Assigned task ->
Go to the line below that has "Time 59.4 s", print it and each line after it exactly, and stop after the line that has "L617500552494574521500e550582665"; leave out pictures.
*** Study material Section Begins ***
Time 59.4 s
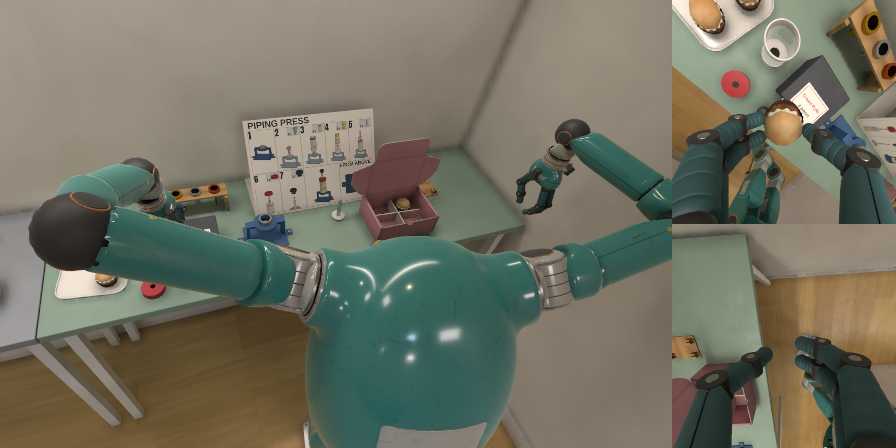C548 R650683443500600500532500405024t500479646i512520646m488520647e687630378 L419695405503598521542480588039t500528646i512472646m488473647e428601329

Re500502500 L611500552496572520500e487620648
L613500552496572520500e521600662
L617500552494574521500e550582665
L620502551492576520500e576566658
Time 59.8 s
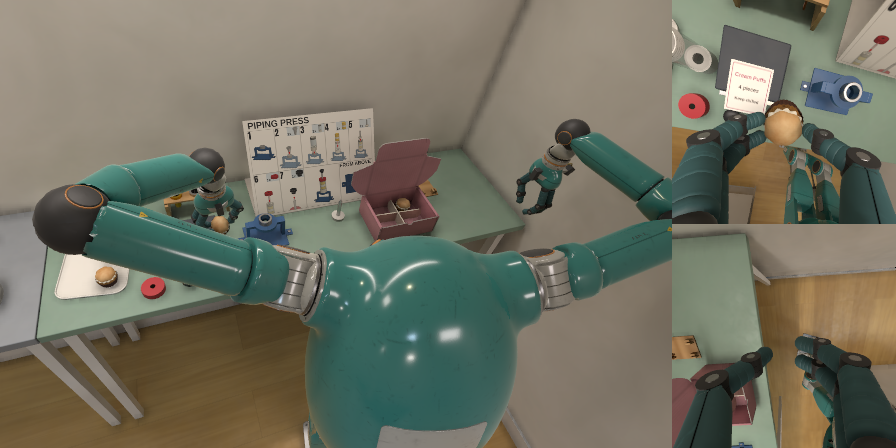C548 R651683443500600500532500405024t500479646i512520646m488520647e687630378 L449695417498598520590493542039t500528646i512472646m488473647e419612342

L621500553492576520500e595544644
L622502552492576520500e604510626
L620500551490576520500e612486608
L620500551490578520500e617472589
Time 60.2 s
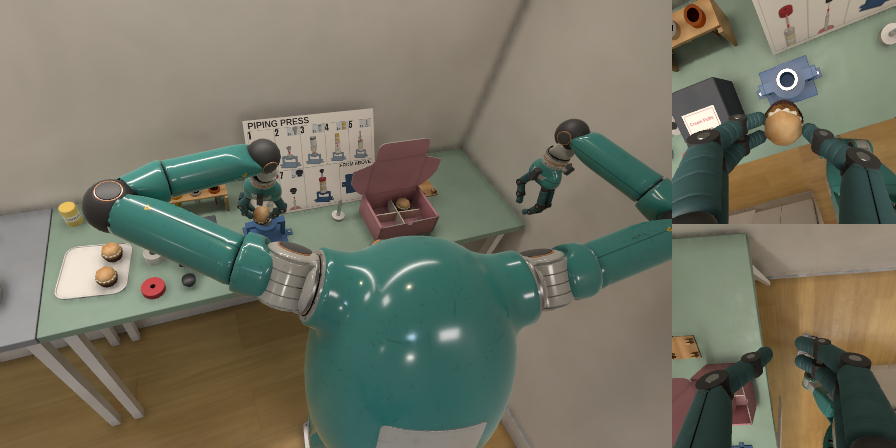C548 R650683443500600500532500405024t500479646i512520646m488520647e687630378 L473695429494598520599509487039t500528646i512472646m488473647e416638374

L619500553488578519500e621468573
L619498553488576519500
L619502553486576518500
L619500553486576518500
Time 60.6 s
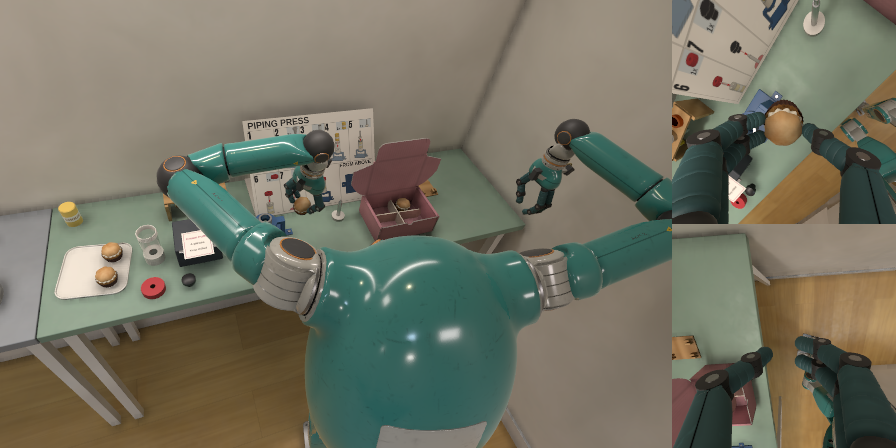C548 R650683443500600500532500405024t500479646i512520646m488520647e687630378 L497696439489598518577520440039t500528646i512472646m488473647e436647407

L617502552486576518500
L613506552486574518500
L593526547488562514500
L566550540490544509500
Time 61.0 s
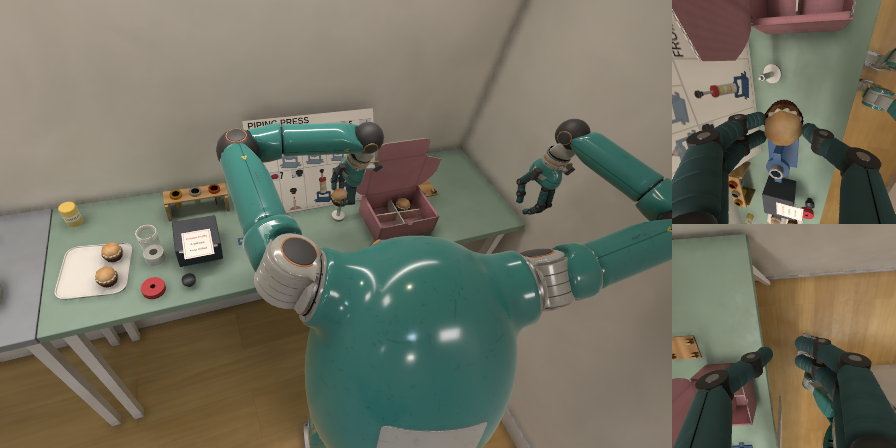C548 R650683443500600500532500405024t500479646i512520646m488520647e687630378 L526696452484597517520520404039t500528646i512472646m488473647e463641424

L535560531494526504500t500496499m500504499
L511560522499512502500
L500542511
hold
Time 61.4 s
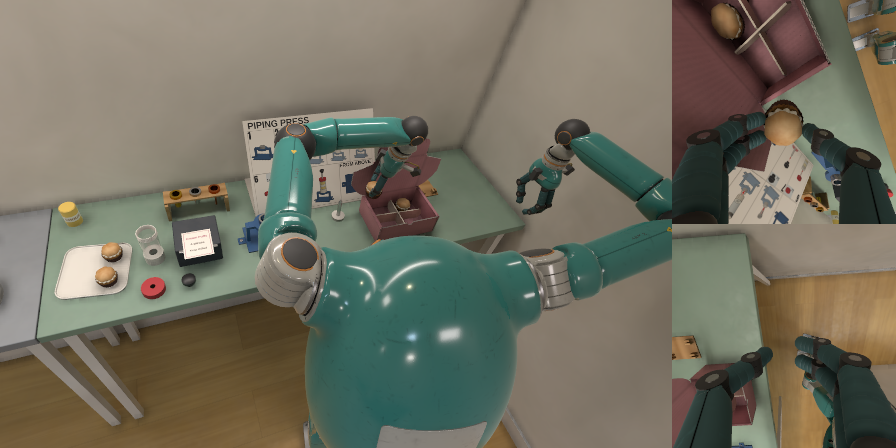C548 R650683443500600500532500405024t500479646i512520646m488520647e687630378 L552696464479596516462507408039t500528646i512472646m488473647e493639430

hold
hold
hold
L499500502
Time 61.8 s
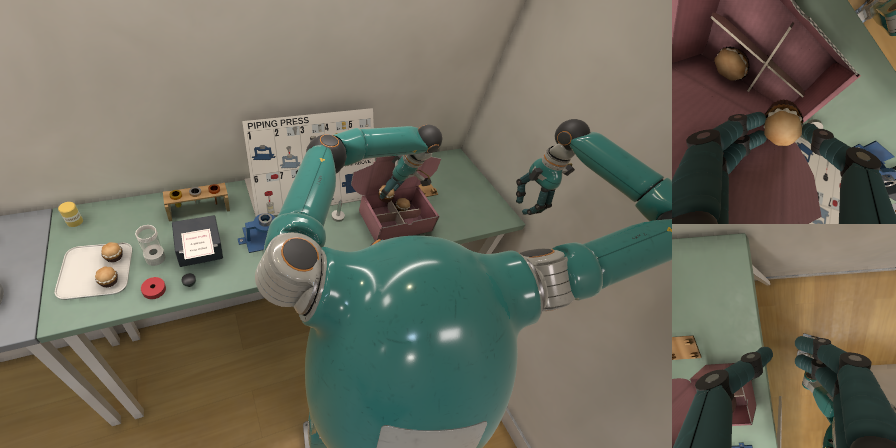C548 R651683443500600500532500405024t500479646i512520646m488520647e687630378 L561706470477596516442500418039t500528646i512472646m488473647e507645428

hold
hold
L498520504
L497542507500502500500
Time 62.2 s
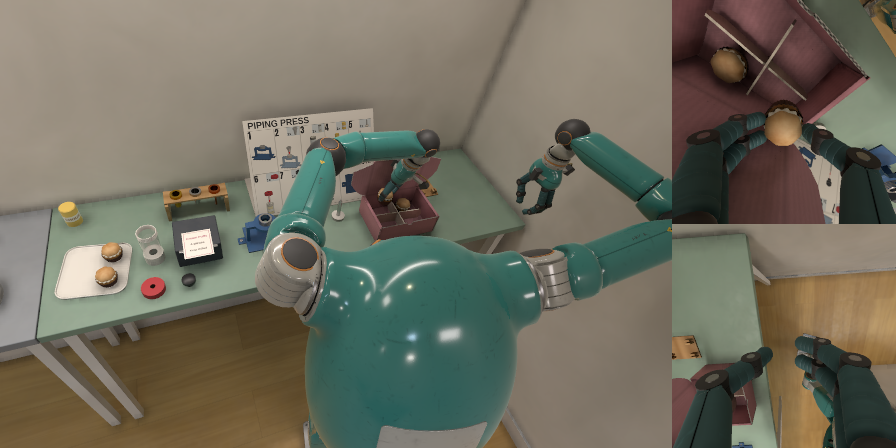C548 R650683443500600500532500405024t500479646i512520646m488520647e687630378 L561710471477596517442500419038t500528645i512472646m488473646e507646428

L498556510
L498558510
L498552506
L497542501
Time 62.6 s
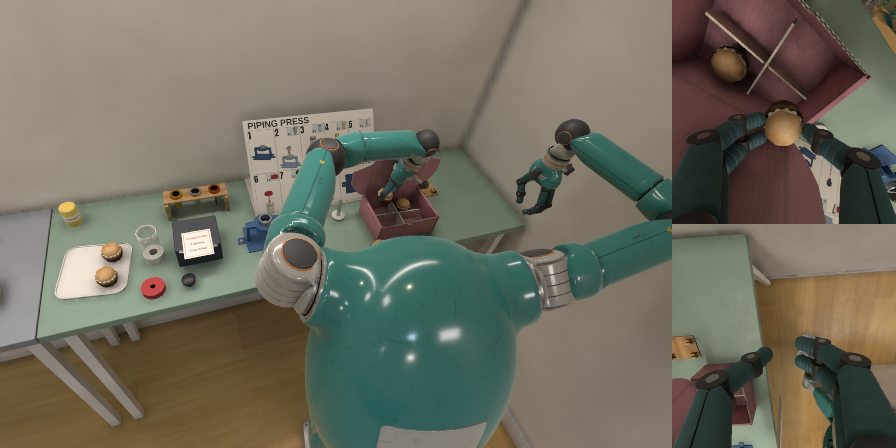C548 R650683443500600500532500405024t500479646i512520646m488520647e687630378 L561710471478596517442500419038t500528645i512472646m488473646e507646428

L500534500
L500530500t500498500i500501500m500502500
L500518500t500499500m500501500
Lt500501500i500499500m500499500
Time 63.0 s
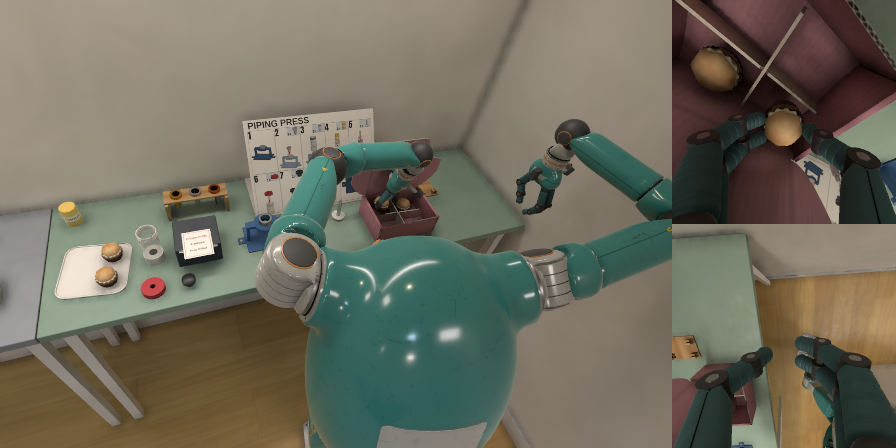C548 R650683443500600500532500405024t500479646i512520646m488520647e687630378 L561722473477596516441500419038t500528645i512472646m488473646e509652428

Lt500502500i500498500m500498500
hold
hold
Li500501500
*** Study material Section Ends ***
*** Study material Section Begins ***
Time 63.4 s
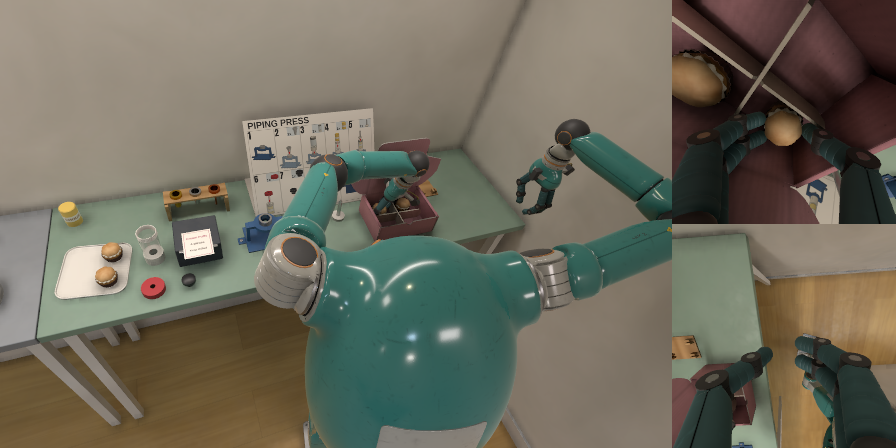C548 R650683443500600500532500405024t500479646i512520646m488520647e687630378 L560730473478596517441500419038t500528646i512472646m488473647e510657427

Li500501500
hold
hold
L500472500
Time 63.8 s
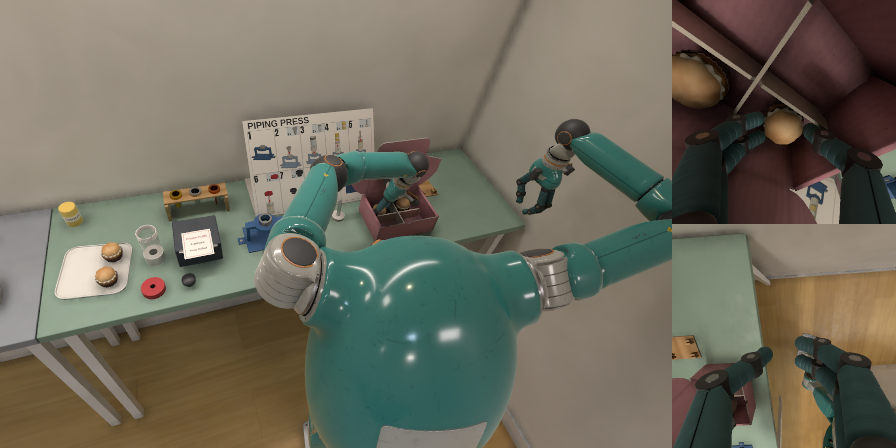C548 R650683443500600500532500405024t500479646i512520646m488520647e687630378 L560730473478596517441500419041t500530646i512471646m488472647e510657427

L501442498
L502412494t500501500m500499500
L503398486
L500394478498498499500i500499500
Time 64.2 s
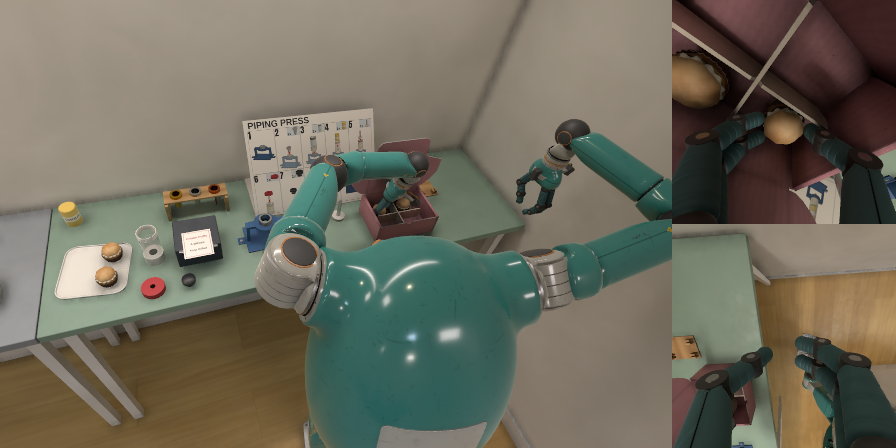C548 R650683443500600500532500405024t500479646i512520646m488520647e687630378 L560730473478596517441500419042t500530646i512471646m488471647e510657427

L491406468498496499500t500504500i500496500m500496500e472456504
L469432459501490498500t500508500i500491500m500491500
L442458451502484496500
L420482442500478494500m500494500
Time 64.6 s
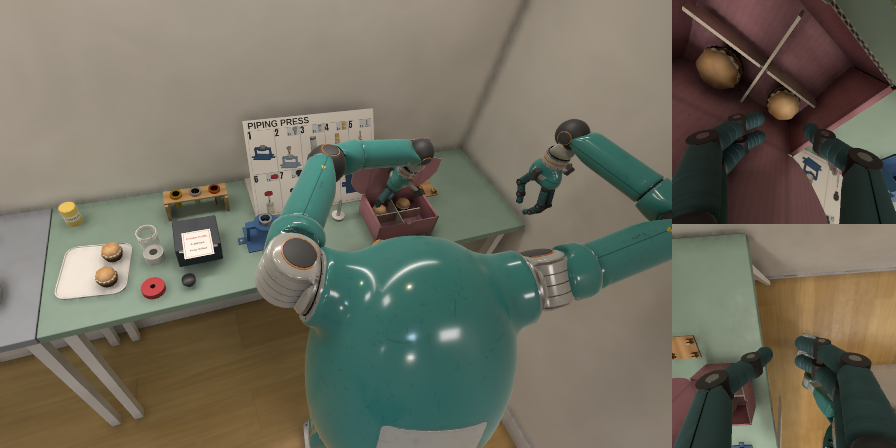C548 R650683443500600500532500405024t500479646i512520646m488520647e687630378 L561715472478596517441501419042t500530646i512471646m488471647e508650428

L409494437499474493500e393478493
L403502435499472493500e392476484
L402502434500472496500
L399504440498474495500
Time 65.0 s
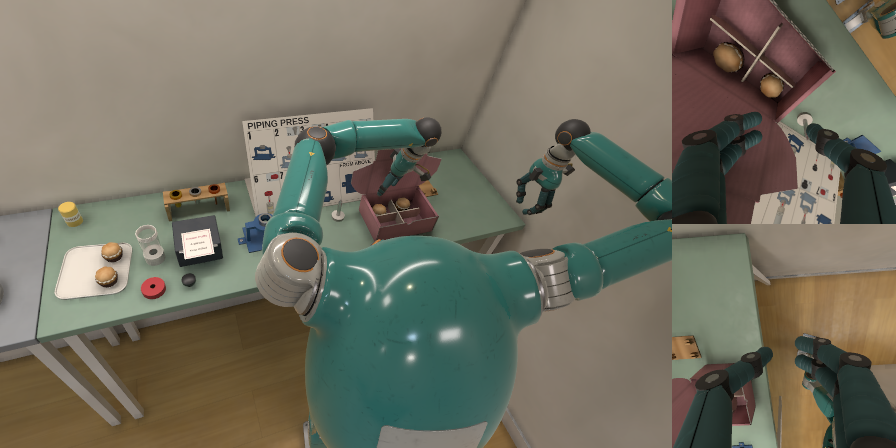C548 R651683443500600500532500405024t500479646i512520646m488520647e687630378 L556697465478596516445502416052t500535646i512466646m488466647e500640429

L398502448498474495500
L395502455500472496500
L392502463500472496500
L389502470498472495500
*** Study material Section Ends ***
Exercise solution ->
Time 59.4 s
C548 R650683443500600500532500405024t500479646i512520646m488520647e687630378 L419695405503598521542480588039t500528646i512472646m488473647e428601329

Re500502500 L611500552496572520500e487620648
L613500552496572520500e521600662
L617500552494574521500e550582665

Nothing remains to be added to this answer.